Blood and Rage_ A Cultural History of Terrorism - Michael Burleigh [213]
In Ireland that mood spread when on 7 June a PIRA hold-up gang attacked a security van delivering pension money in Limerick, shooting dead Jerry McCabe, a fifty-two-year-old Garda detective in the escort vehicle. The trial of five men for this outrage was hampered by the fact that several eyewitnesses suddenly refused to testify after being intimidated by the PIRA. The police were appalled when a deal was struck allowing four defendants to plead guilty to manslaughter, with Martin McGuinness endeavouring to have them released under the Good Friday Agreement.51
Shortly after the election of Tony Blair in May 1997, PIRA restored the ceasefire it had unilaterally broken, in the expectation that a Labour prime minister with a massive majority would be less sympathetic to the Unionists than Major. That was a miscalculation since Blair revealed himself as being strongly pro-Union, believing that the key to the resolution of the conflict lay in a wider policy of devolution within the entire UK. The energetic and youthful Blair brought tremendous energy to the peace process, which he rapidly treated as his domain. He was also a master at the political manipulation of language, having a natural flair for the constructive ambiguity necessary to reconcile implacable antagonists. His first three Northern Ireland secretaries were the former academic Mo Mowlam, the coldly volatile Peter Mandelson and the Glaswegian Catholic John Reid. Unionists intensely disliked Mowlam, although only the really nasty called her ‘the pig in a wig’ (she had lost her hair through chemotherapy sessions for a brain tumour), because of her foul language and over-familiarity with leading republicans like McGuinness, whom she called ‘Martin babe’. Together with the new taoiseach Bertie Ahern, whose role in the peace process was equally important, Blair elaborated what would become the agreed settlement, the Good Friday Agreement reached at Easter 1998.

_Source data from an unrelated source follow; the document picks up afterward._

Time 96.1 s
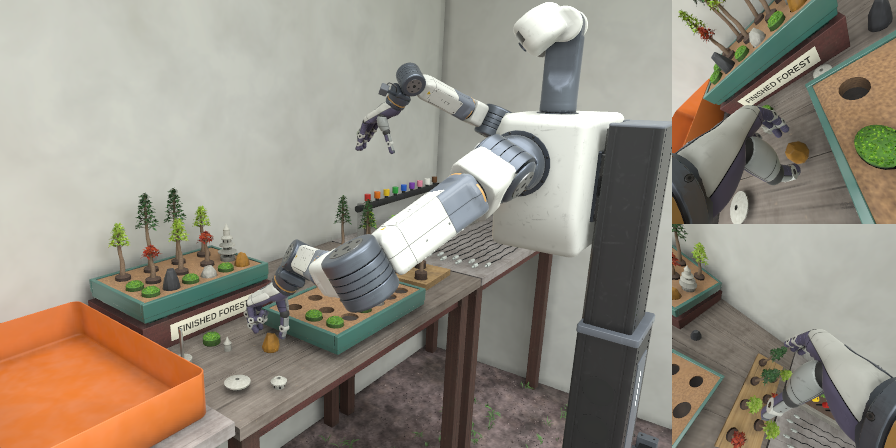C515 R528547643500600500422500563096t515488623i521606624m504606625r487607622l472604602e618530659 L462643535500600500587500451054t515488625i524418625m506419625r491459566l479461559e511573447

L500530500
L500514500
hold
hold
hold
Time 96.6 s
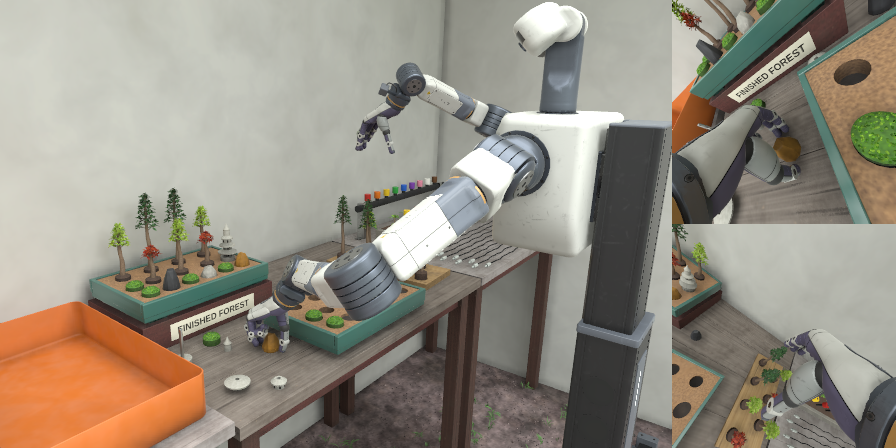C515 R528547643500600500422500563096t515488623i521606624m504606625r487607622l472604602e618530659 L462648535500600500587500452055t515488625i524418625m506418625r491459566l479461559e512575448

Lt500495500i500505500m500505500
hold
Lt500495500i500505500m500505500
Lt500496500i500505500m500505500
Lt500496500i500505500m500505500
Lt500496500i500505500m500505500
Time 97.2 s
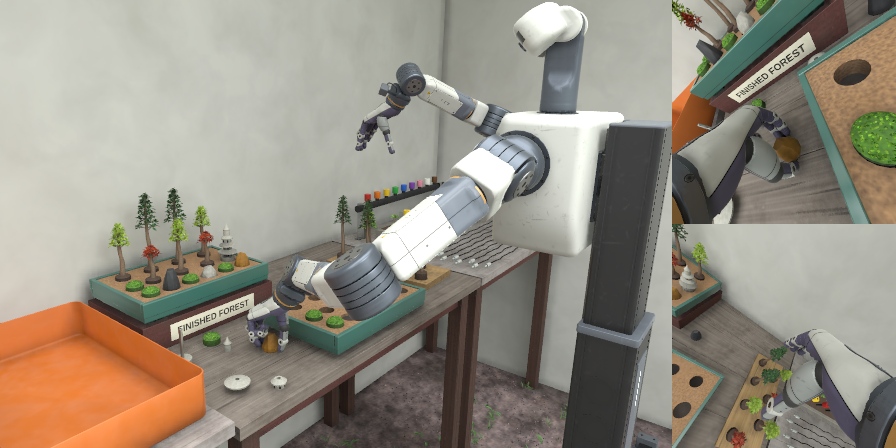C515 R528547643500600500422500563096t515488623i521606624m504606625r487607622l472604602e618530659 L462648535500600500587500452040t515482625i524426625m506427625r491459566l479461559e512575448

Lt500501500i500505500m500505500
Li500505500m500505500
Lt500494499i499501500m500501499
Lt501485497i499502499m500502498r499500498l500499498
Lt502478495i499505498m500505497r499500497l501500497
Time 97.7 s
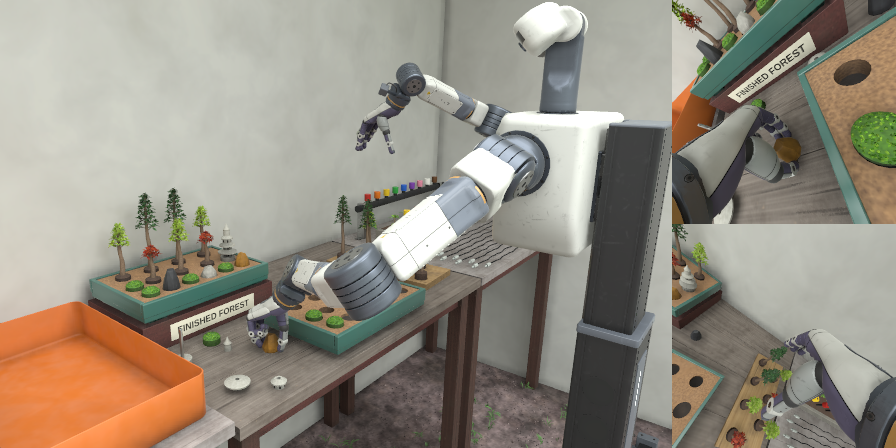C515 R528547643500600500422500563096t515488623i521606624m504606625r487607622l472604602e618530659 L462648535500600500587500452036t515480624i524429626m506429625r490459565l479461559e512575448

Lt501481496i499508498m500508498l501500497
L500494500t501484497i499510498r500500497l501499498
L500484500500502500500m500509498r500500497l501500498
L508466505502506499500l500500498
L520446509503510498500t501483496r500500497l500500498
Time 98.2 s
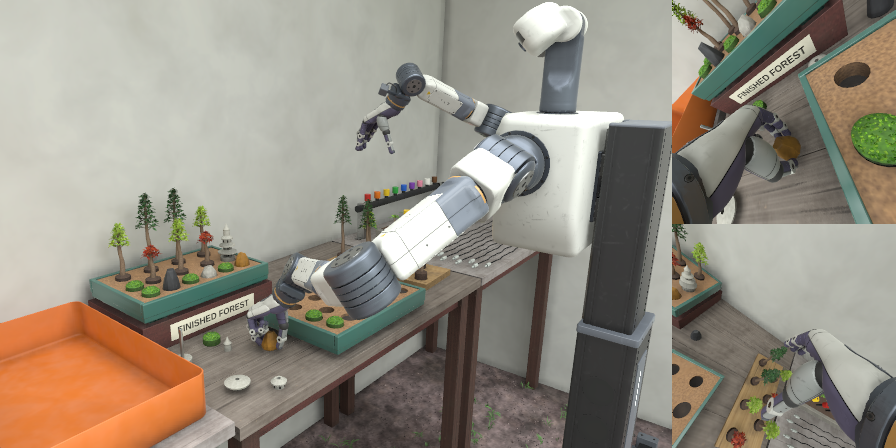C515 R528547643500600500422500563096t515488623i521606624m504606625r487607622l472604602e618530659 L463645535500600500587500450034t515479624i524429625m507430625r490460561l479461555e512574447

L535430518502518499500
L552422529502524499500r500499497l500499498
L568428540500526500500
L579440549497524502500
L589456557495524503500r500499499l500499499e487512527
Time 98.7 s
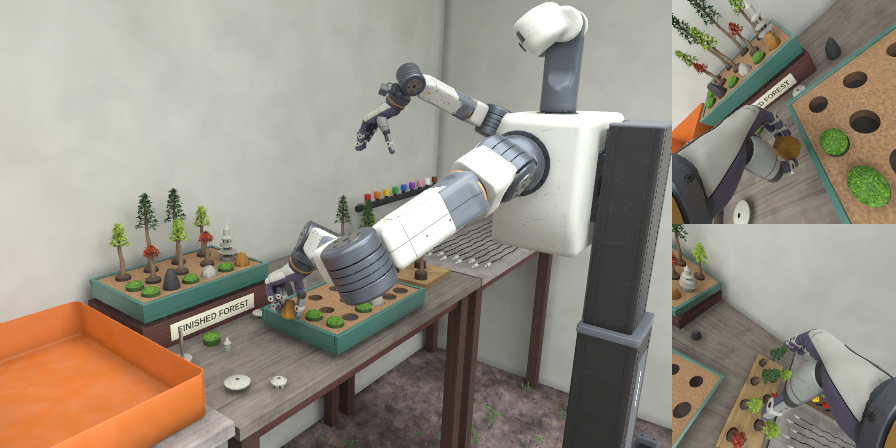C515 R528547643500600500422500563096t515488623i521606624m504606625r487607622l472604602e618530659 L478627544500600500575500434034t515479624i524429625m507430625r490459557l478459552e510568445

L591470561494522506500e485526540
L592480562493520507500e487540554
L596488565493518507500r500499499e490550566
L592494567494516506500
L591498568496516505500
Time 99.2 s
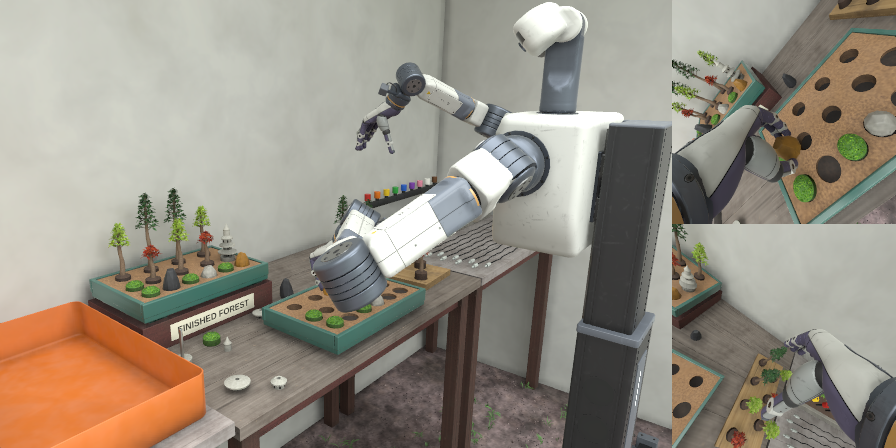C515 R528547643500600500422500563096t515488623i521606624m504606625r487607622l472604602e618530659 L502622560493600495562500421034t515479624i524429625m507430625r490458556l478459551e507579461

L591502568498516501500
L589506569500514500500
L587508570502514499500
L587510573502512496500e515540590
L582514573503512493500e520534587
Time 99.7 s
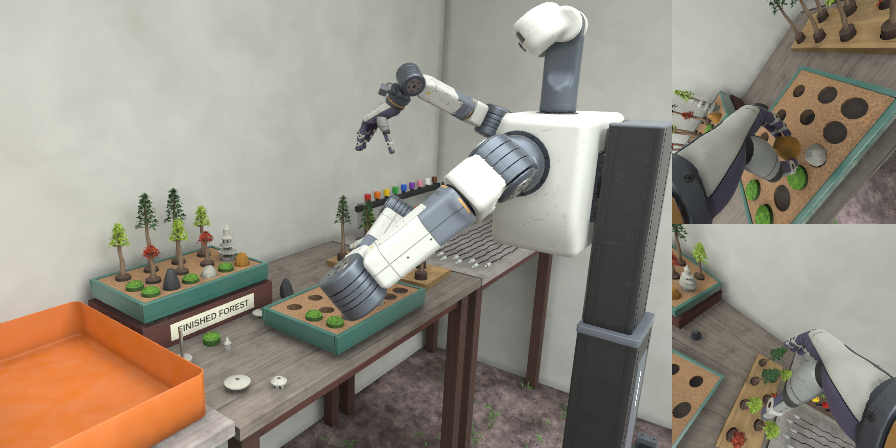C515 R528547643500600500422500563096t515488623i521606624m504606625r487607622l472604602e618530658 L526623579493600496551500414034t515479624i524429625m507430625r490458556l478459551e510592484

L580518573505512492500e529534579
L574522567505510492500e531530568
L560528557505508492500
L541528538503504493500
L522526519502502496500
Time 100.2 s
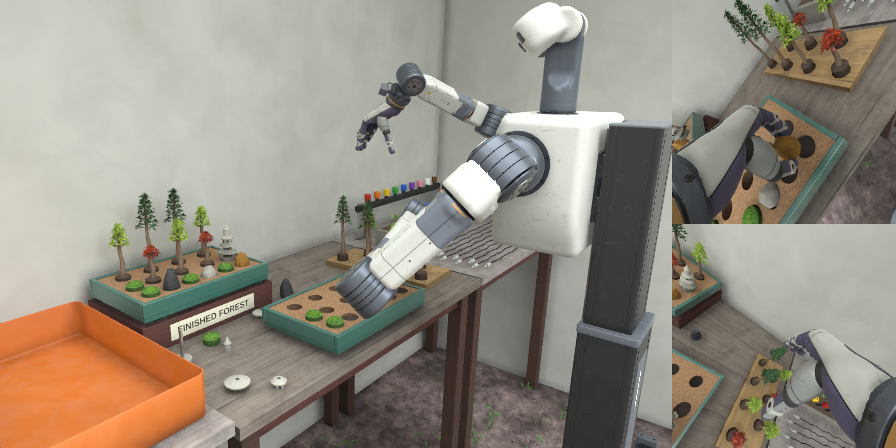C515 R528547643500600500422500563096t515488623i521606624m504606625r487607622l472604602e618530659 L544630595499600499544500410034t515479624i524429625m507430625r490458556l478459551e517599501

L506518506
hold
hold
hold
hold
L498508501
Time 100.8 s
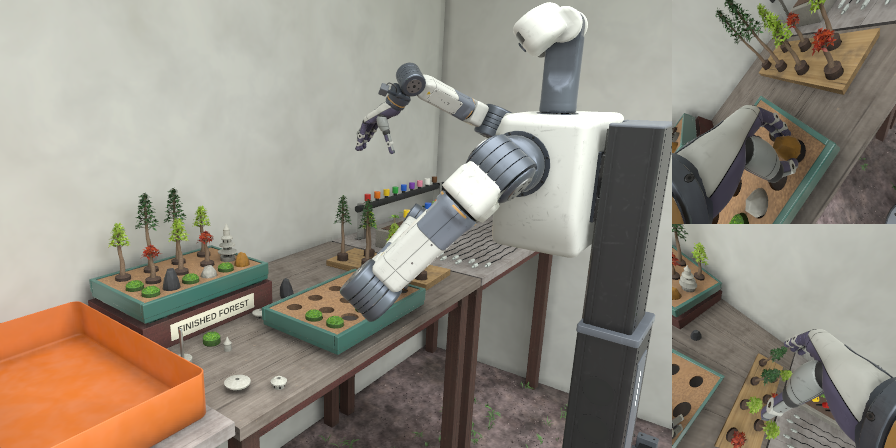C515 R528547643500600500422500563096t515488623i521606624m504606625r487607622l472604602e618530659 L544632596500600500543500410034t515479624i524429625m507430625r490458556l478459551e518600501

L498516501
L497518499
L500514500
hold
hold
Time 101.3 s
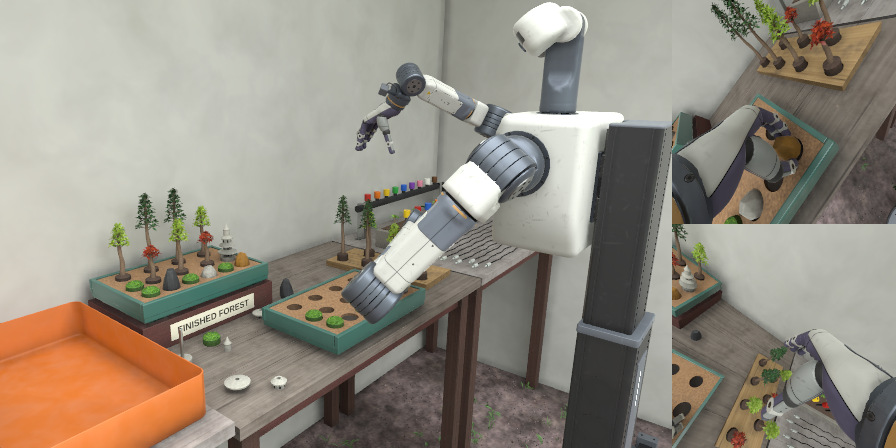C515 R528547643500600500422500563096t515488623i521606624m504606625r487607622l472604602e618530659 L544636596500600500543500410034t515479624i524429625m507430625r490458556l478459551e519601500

There would be no change to the Union of Northern Ireland and Great Britain until the majority of the people of Northern Ireland consented to it. Republicans dreamed that demography would do its work in this respect, while they built up political support on both sides of the border, perhaps with an eye to a bid on the Irish presidency, or at least a power-broking role in the Republic’s coalition governments. Unionists had to accept power-sharing with the minority and institutionalised cross-border co-operation. If the Provos renounced violence—although establishing that would be a protracted saga in itself—then Sinn Fein would be admitted to the political process without too much talk of murderers. Indeed, the murderers themselves played a role in the peace process. When it threatened to break down after the INLA assassinated Billy ‘King Rat’ Wright in prison, triggering a further round of tit-for-tat killings, the Northern Ireland secretary Mo Mowlam visited among others Michael Stone and Johnny Adair in the Maze to ensure their continuing commitment to peace.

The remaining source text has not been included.